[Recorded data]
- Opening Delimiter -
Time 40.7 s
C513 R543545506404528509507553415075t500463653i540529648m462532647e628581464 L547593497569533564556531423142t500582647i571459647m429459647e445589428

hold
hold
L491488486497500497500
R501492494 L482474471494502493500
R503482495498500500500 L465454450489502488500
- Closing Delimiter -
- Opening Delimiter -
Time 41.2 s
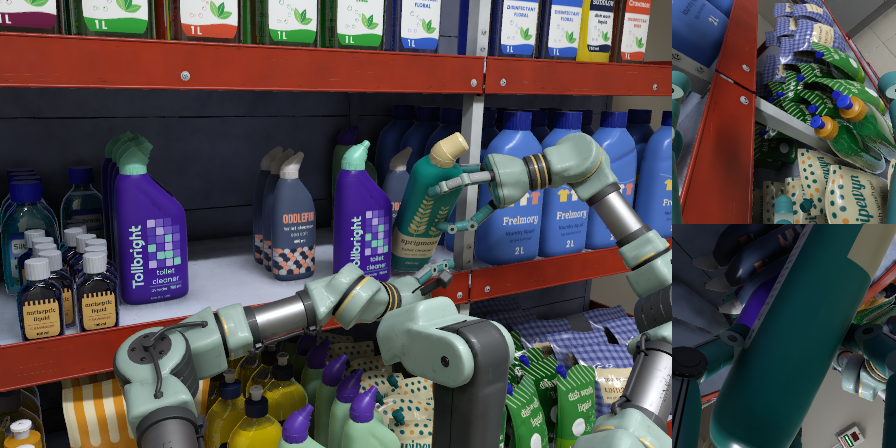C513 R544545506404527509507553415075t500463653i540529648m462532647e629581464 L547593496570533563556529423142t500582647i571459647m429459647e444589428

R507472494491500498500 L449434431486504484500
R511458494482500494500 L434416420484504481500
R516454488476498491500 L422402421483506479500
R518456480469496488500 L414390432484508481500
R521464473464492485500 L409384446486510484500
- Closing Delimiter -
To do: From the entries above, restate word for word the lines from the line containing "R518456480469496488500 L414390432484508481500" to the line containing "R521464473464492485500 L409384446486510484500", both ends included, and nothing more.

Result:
R518456480469496488500 L414390432484508481500
R521464473464492485500 L409384446486510484500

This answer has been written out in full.